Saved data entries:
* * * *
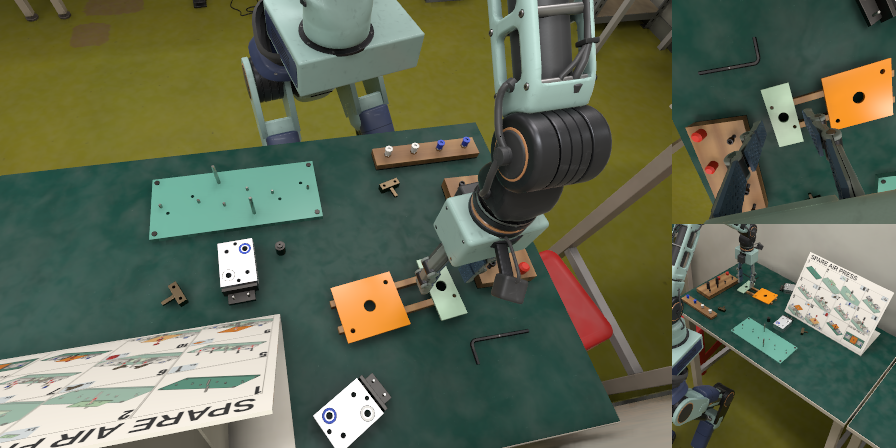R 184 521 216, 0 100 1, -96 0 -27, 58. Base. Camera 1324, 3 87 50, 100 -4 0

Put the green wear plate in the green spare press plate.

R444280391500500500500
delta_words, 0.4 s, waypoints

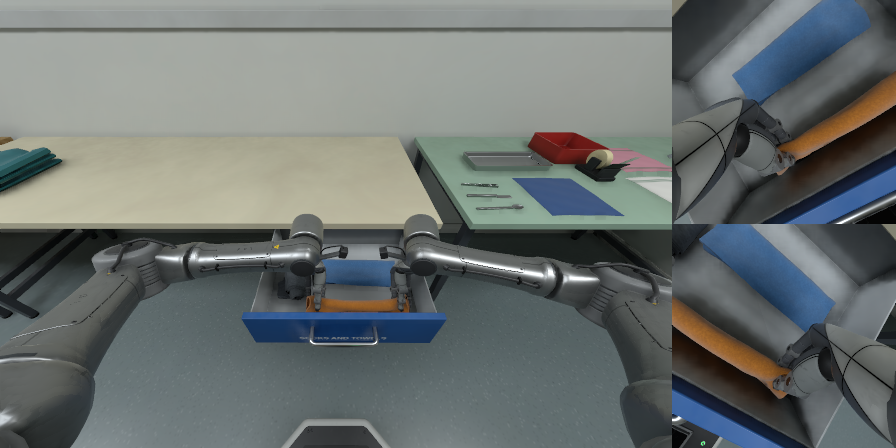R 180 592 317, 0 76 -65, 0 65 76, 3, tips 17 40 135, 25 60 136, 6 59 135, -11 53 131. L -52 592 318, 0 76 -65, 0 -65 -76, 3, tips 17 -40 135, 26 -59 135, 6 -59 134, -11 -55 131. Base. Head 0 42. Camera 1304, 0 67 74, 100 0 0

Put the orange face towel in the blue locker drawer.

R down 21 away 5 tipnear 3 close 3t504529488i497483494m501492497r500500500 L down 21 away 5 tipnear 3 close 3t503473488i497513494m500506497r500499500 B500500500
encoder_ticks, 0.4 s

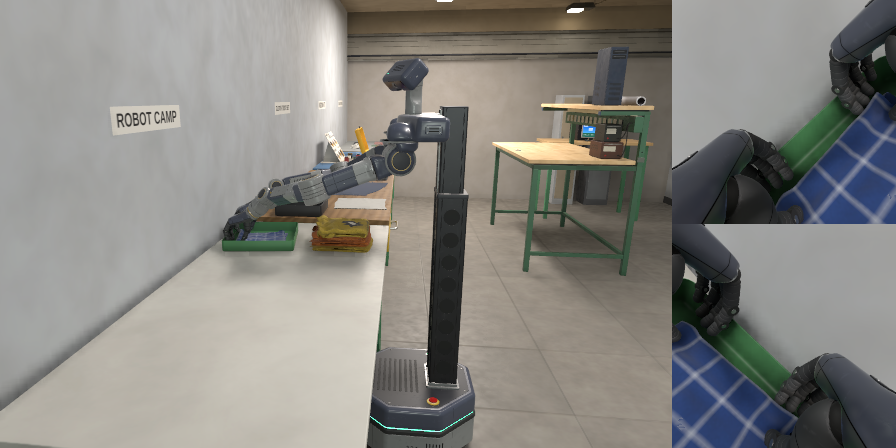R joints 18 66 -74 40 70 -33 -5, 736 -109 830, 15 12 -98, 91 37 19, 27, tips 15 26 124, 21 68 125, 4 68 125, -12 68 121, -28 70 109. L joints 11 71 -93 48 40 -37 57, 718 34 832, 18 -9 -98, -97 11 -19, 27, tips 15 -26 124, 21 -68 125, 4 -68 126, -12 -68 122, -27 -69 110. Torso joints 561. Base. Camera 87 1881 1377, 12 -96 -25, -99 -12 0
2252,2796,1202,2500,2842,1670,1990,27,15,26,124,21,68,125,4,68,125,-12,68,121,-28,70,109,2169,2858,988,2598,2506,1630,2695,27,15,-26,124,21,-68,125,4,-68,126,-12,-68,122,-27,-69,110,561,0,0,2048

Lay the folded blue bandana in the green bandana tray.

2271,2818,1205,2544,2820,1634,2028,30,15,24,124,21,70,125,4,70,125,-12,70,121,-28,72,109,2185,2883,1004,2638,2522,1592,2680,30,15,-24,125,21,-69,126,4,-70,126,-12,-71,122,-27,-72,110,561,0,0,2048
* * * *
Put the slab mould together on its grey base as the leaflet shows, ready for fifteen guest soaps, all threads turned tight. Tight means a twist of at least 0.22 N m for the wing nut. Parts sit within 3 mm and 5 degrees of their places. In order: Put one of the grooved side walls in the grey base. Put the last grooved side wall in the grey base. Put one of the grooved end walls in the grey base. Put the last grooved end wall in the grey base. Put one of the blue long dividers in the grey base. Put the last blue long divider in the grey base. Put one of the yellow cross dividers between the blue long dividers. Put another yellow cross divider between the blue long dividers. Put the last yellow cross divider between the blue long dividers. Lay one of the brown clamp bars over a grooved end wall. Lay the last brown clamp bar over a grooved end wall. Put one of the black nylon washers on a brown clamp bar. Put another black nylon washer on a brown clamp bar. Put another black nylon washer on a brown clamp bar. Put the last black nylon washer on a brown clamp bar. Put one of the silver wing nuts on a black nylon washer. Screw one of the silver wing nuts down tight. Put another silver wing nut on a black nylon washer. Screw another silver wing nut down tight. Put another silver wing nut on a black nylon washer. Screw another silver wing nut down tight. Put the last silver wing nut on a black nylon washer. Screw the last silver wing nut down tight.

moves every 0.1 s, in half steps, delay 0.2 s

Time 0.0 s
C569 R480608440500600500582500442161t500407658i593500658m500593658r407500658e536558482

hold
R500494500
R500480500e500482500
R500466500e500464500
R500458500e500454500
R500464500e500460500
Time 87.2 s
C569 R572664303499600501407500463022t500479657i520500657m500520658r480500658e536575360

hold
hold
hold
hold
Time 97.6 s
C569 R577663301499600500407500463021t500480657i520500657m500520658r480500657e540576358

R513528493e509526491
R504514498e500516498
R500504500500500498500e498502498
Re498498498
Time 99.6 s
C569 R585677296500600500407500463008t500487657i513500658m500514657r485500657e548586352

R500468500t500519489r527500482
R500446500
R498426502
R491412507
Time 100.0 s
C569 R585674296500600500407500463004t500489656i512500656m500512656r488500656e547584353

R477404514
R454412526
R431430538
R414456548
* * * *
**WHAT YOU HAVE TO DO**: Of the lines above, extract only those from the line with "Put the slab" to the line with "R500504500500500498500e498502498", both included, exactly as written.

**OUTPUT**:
Put the slab mould together on its grey base as the leaflet shows, ready for fifteen guest soaps, all threads turned tight. Tight means a twist of at least 0.22 N m for the wing nut. Parts sit within 3 mm and 5 degrees of their places. In order: Put one of the grooved side walls in the grey base. Put the last grooved side wall in the grey base. Put one of the grooved end walls in the grey base. Put the last grooved end wall in the grey base. Put one of the blue long dividers in the grey base. Put the last blue long divider in the grey base. Put one of the yellow cross dividers between the blue long dividers. Put another yellow cross divider between the blue long dividers. Put the last yellow cross divider between the blue long dividers. Lay one of the brown clamp bars over a grooved end wall. Lay the last brown clamp bar over a grooved end wall. Put one of the black nylon washers on a brown clamp bar. Put another black nylon washer on a brown clamp bar. Put another black nylon washer on a brown clamp bar. Put the last black nylon washer on a brown clamp bar. Put one of the silver wing nuts on a black nylon washer. Screw one of the silver wing nuts down tight. Put another silver wing nut on a black nylon washer. Screw another silver wing nut down tight. Put another silver wing nut on a black nylon washer. Screw another silver wing nut down tight. Put the last silver wing nut on a black nylon washer. Screw the last silver wing nut down tight.

moves every 0.1 s, in half steps, delay 0.2 s

Time 0.0 s
C569 R480608440500600500582500442161t500407658i593500658m500593658r407500658e536558482

hold
R500494500
R500480500e500482500
R500466500e500464500
R500458500e500454500
R500464500e500460500
Time 87.2 s
C569 R572664303499600501407500463022t500479657i520500657m500520658r480500658e536575360

hold
hold
hold
hold
Time 97.6 s
C569 R577663301499600500407500463021t500480657i520500657m500520658r480500657e540576358

R513528493e509526491
R504514498e500516498
R500504500500500498500e498502498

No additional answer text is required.